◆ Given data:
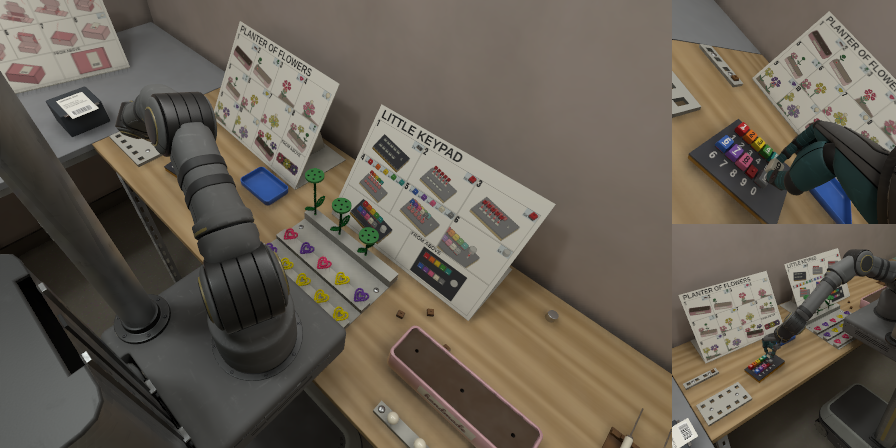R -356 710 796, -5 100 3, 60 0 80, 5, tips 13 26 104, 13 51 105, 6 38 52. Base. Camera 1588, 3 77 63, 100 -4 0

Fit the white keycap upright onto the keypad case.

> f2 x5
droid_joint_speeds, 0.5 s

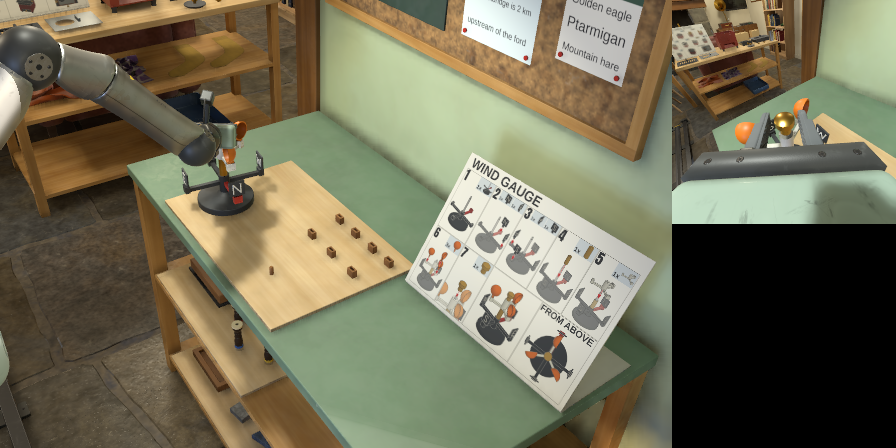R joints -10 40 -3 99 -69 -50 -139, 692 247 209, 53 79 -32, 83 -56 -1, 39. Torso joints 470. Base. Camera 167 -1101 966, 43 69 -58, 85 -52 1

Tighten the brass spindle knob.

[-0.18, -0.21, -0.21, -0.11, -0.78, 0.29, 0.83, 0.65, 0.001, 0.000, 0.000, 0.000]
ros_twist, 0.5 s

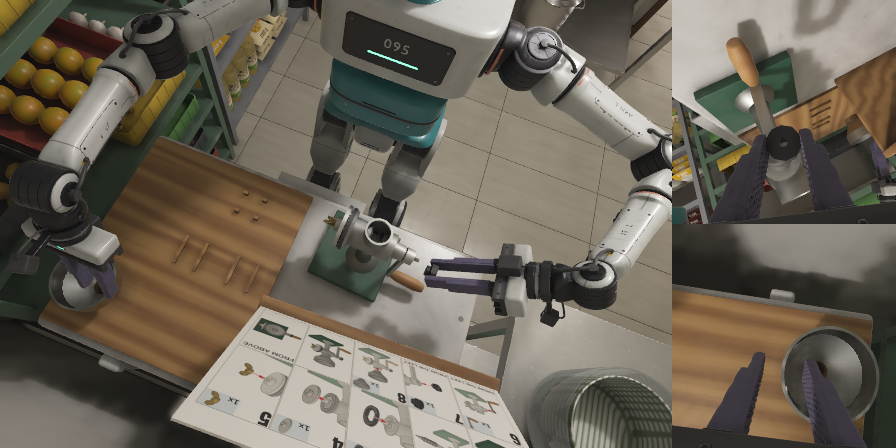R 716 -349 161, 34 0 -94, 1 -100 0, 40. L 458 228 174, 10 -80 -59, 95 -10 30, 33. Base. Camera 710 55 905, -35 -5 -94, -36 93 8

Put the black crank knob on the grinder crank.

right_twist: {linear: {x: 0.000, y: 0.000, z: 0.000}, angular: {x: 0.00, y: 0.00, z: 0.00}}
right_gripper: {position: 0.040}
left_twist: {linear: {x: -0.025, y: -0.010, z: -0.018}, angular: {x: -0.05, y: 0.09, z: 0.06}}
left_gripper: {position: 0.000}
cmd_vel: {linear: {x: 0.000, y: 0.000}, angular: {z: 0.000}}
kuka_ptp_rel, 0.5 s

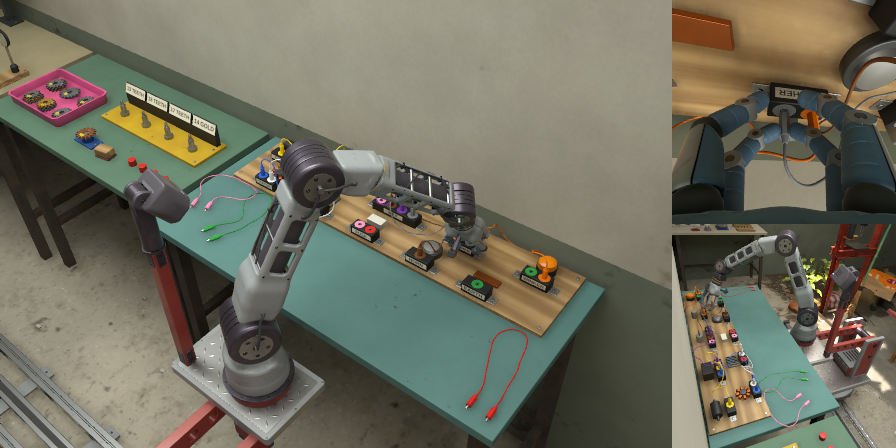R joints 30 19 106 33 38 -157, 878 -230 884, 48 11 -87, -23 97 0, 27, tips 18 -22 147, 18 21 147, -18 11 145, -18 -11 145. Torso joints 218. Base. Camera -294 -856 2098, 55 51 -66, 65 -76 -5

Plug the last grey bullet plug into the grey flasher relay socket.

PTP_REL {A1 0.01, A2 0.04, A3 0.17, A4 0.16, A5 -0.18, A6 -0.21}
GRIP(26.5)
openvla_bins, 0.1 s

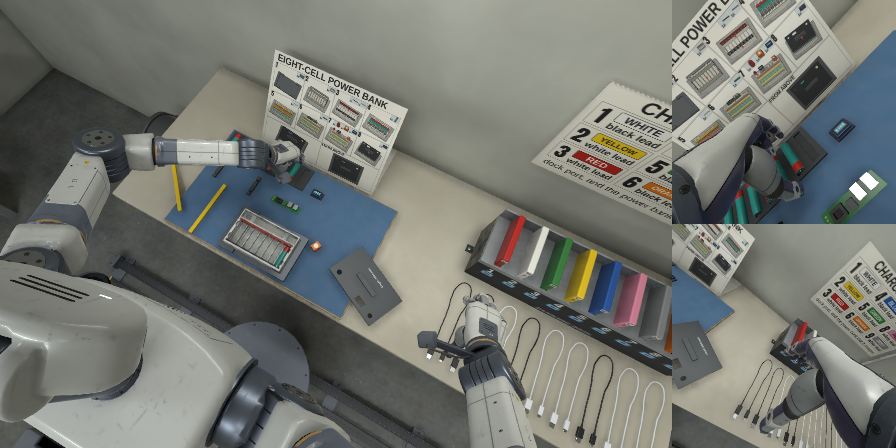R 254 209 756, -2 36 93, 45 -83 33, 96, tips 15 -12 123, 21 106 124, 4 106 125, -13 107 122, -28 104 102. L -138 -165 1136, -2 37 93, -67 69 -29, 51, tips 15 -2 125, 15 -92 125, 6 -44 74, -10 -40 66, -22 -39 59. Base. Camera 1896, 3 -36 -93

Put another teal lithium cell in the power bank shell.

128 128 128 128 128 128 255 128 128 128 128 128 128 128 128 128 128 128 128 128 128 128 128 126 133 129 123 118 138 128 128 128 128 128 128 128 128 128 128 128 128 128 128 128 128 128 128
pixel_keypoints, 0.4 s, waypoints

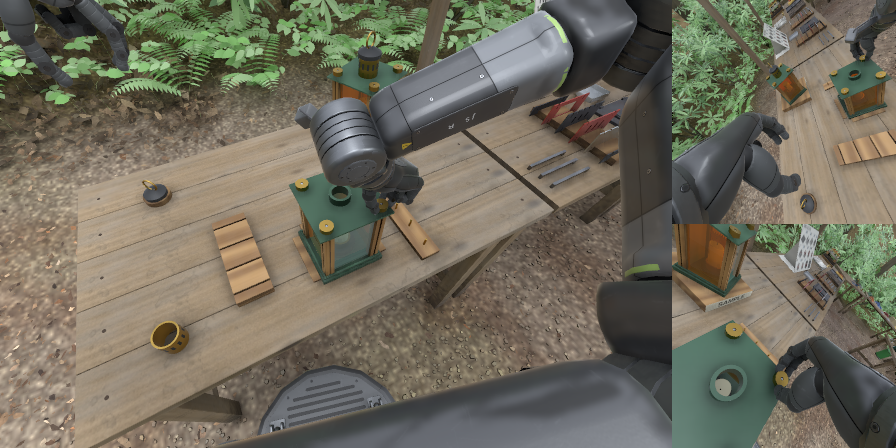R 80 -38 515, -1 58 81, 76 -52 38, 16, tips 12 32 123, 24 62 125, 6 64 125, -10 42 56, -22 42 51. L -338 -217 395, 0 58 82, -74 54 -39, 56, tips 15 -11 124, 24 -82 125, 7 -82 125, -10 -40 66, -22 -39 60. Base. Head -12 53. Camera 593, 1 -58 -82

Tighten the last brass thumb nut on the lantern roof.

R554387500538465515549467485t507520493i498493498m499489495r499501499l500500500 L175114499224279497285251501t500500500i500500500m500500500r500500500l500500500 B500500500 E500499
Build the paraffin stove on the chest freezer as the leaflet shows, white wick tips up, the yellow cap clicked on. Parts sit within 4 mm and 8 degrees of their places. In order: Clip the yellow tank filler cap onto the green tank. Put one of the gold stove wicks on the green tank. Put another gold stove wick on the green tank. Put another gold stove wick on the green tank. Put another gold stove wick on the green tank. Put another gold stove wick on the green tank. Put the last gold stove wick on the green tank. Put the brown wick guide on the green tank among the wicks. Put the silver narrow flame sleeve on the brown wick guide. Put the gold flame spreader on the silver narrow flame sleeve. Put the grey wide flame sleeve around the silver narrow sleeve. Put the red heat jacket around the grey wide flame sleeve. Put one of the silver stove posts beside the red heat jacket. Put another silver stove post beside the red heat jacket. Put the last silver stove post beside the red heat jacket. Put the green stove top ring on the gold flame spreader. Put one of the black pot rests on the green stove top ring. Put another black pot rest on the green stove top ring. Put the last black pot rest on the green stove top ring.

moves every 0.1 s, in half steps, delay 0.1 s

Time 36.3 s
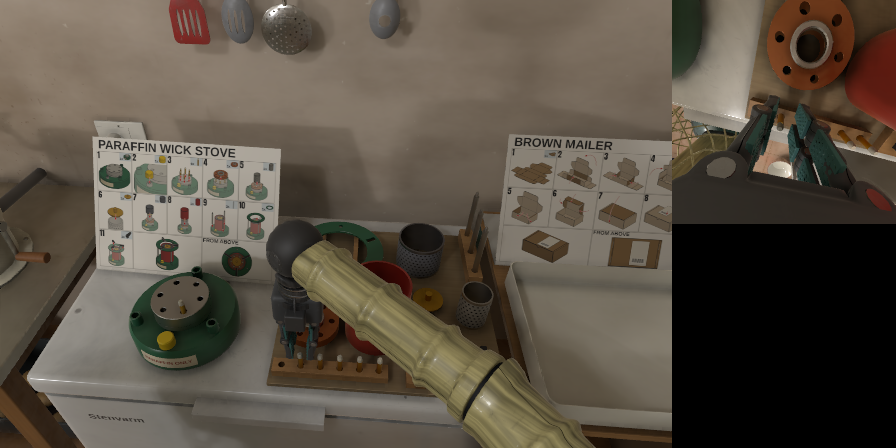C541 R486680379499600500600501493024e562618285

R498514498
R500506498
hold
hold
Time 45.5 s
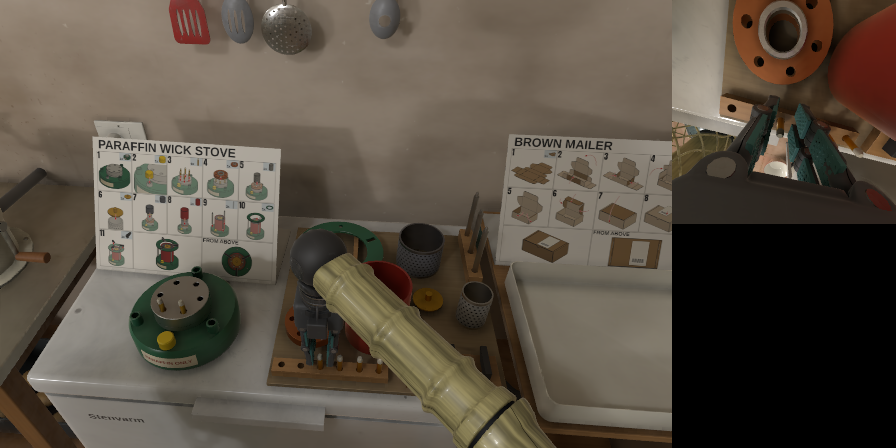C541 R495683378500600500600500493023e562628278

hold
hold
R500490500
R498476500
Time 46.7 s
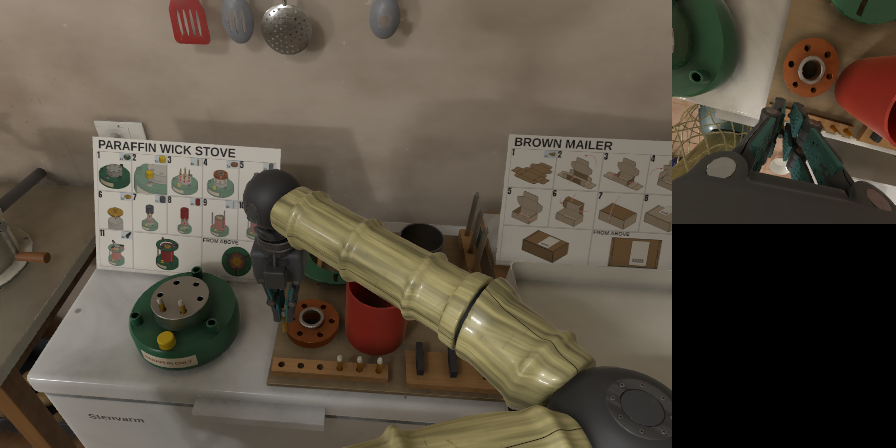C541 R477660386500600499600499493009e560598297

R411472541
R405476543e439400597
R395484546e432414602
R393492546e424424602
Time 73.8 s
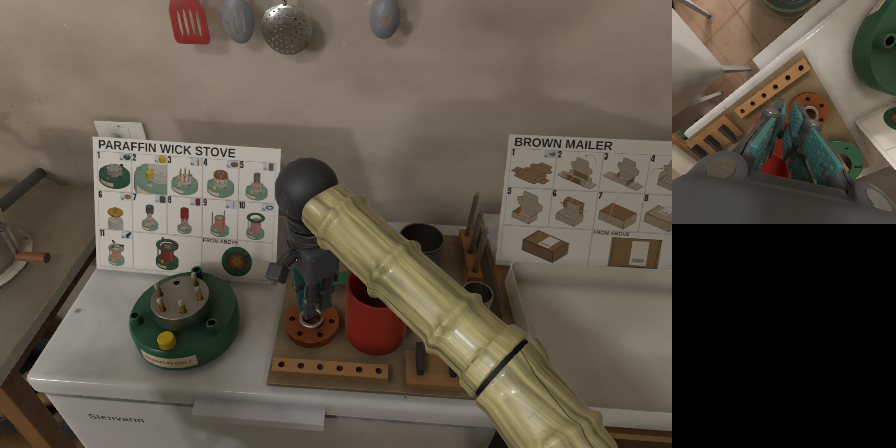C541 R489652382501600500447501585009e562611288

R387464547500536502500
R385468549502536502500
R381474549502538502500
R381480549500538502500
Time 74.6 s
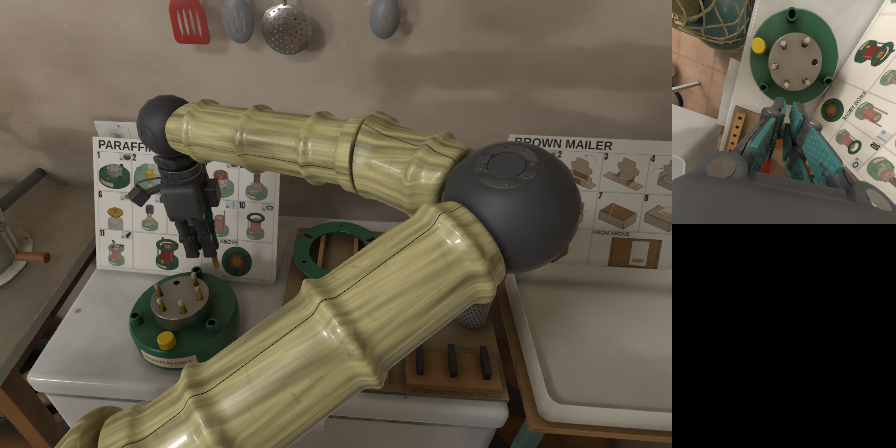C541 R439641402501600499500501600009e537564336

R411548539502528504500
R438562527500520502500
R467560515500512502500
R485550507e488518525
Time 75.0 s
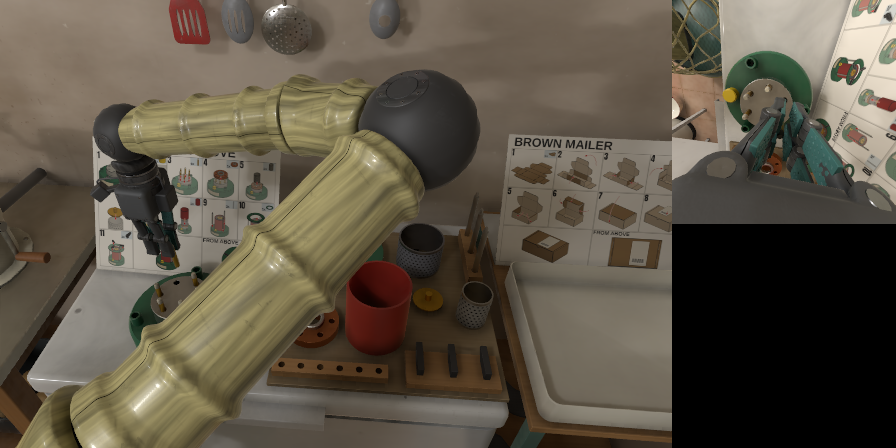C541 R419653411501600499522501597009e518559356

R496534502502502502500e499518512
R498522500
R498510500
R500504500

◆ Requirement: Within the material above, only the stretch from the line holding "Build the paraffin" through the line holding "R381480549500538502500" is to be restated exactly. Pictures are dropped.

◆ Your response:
Build the paraffin stove on the chest freezer as the leaflet shows, white wick tips up, the yellow cap clicked on. Parts sit within 4 mm and 8 degrees of their places. In order: Clip the yellow tank filler cap onto the green tank. Put one of the gold stove wicks on the green tank. Put another gold stove wick on the green tank. Put another gold stove wick on the green tank. Put another gold stove wick on the green tank. Put another gold stove wick on the green tank. Put the last gold stove wick on the green tank. Put the brown wick guide on the green tank among the wicks. Put the silver narrow flame sleeve on the brown wick guide. Put the gold flame spreader on the silver narrow flame sleeve. Put the grey wide flame sleeve around the silver narrow sleeve. Put the red heat jacket around the grey wide flame sleeve. Put one of the silver stove posts beside the red heat jacket. Put another silver stove post beside the red heat jacket. Put the last silver stove post beside the red heat jacket. Put the green stove top ring on the gold flame spreader. Put one of the black pot rests on the green stove top ring. Put another black pot rest on the green stove top ring. Put the last black pot rest on the green stove top ring.

moves every 0.1 s, in half steps, delay 0.1 s

Time 36.3 s
C541 R486680379499600500600501493024e562618285

R498514498
R500506498
hold
hold
Time 45.5 s
C541 R495683378500600500600500493023e562628278

hold
hold
R500490500
R498476500
Time 46.7 s
C541 R477660386500600499600499493009e560598297

R411472541
R405476543e439400597
R395484546e432414602
R393492546e424424602
Time 73.8 s
C541 R489652382501600500447501585009e562611288

R387464547500536502500
R385468549502536502500
R381474549502538502500
R381480549500538502500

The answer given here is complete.